Certo. No parágrafo seguinte ele diz: "No meio
de todos esses inter-serviços de competição,
segurança e afã, o Major-General Bobby Bond, que
estava no comando da guerra tática, veio trovejando
na Skunk Works com sangue nos olhos numa manhã
quente de setembro".
"Os ventos de Santa Ana estavam uivando e metade
de Los Angels estava sob um manto de fumaça. Minha
asma estava voltando e eu não estava com disposição
para visitas. Mas o general Bond era uma pessoa que
pensava muito e uma pessoa preocupada que me deixou
e a todos completamente malucos naquela época,
enquanto ele acompanhava a evolução do F-117A."
"Ele sempre pensava que estava sendo enganado ou
castigado de alguma forma. Ele bateu na minha mesa e
me acusou de ter alguns dos meus melhores
trabalhadores do avião "Have-Blue"
dele - que era o 117A - trabalhando em algum projeto
fictício da marinha."
"Eu fiz o meu melhor para parecer magoado e
apaziguar Bobby, até levantei a
minha mão direita em um juramento solene. Eu disse a
mim mesmo: "E daí? É uma pequena mentira. O que mais
posso fazer? O projeto da Marinha é secreto e Bonds
não tem necessidade de saber. Ambos poderíamos ir
para a cadeia se eu lhe disse o que
realmente estava acontecendo.""
Então, aqui ele diz: "Infelizmente, na saída
para o almoço o general avistou um bloqueio e
sistema de alarme especiais acima de uma porta sem
marcação que ele sabia, das andanças nos anéis do
Pentágono, que era usado apenas pela marinha nos
projetos ultra-secretos."
"Bonds apertou meu braço: "O que está acontecendo
dentro daquela porta", ele exigiu saber. Antes que
eu pudesse pensar em outra mentira, ele me mandou
abrir a porta.

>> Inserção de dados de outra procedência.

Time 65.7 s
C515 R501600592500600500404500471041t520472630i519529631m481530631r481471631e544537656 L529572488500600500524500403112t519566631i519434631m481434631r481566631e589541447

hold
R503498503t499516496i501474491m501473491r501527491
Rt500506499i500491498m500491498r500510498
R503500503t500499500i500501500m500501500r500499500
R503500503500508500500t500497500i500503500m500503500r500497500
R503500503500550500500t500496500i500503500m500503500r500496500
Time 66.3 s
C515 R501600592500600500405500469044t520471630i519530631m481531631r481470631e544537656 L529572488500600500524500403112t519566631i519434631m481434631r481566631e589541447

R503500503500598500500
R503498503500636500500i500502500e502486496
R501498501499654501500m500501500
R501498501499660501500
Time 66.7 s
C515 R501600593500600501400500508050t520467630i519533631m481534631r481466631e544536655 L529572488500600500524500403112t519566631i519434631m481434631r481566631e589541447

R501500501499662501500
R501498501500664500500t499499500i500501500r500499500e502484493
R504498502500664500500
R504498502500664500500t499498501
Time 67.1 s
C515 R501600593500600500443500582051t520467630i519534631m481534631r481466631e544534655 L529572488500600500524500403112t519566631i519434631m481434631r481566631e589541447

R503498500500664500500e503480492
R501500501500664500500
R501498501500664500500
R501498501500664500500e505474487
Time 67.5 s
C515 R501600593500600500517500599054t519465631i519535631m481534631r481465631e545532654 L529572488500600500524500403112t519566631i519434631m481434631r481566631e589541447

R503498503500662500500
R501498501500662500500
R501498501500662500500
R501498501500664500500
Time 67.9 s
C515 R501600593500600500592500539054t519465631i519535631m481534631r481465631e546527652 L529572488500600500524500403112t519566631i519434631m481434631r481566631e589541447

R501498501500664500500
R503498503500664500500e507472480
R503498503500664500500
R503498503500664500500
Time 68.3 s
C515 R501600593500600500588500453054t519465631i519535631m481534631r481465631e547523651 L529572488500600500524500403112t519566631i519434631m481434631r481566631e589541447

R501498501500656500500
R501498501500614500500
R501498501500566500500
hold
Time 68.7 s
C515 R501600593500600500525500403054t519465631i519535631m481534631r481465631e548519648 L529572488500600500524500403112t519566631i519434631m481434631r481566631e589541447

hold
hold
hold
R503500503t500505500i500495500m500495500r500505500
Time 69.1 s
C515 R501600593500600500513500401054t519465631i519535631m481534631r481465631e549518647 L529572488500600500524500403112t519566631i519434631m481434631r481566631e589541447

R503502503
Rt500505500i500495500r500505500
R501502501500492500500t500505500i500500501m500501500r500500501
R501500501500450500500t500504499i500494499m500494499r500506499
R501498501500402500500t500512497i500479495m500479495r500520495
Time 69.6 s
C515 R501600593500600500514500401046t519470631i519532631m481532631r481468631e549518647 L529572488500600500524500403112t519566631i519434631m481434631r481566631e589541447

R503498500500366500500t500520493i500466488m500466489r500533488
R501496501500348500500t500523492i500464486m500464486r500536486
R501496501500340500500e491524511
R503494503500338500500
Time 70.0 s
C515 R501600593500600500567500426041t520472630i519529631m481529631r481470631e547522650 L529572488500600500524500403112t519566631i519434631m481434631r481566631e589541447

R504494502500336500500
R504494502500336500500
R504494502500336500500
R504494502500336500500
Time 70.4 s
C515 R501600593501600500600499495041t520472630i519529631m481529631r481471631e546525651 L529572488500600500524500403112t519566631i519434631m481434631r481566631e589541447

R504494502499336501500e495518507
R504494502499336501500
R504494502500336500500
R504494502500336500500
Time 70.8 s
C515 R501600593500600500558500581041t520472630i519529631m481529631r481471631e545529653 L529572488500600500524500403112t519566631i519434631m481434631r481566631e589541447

Ele disse: "Rich, seu canalha
desonesto! Estou lhe dando uma ordem direta! Abra a
maldita porta neste instante ou vou destruí-la com
esse maldito machado de bombeiro!""
[Kerry Ri]
O cara estava falando sério. Ele começou a
bater na porta até que finalmente abriu uma
rachadura. Ele entrou a força e lá estavam alguns
dos Comandantes da Marinha assustados. "Bobby,
isto não é o que você pensa",
eu menti em vão. "Uma ova que não é, você está
mentindo, FDP!""
Eu me rendi, mas não graciosamente. "Ok, você me
pegou. Mas antes de irmos para o almoço você vai ter
que assinar o formulário de uma "Divulgação
Inadvertida" ou eles vão nos massacrar!" A marinha,
é claro, ficou indignada conosco. Um general da
Força Aérea vendo o projeto secreto deles era tão
ruim como entregar o projeto para os russos."
KC: [Rindo]
JL: OK. Então...
BR: Esse era o F-19. Você tem uma gravura
artística na parede lá em cima, não é?
JL: No final? Sim. Essas são gravuras artísticas.
BR: Avião bonito.
JL: Certo. Então, [apontando para o livro] vêem
esta coisa pequena na parte inferior da página? Isso
diz que o General Bond mais tarde foi morto em um vôo
de teste. Por causa da tragédia, o Pentágono decidiu
que oficiais generais não podiam mais fazer vôos de
teste.
Isso foi em 1984. Sabem o que o matou? Na história
foi um MIG-23 - que todos nós sabíamos que era
besteira. Ele foi morto num F-19 porque ele exigiu que
a Marinha o deixasse pilotá-lo. O que eles fizeram
foi, eles desabilitaram... eletronicamente
incapacitaram... o sistema de controle e o mataram.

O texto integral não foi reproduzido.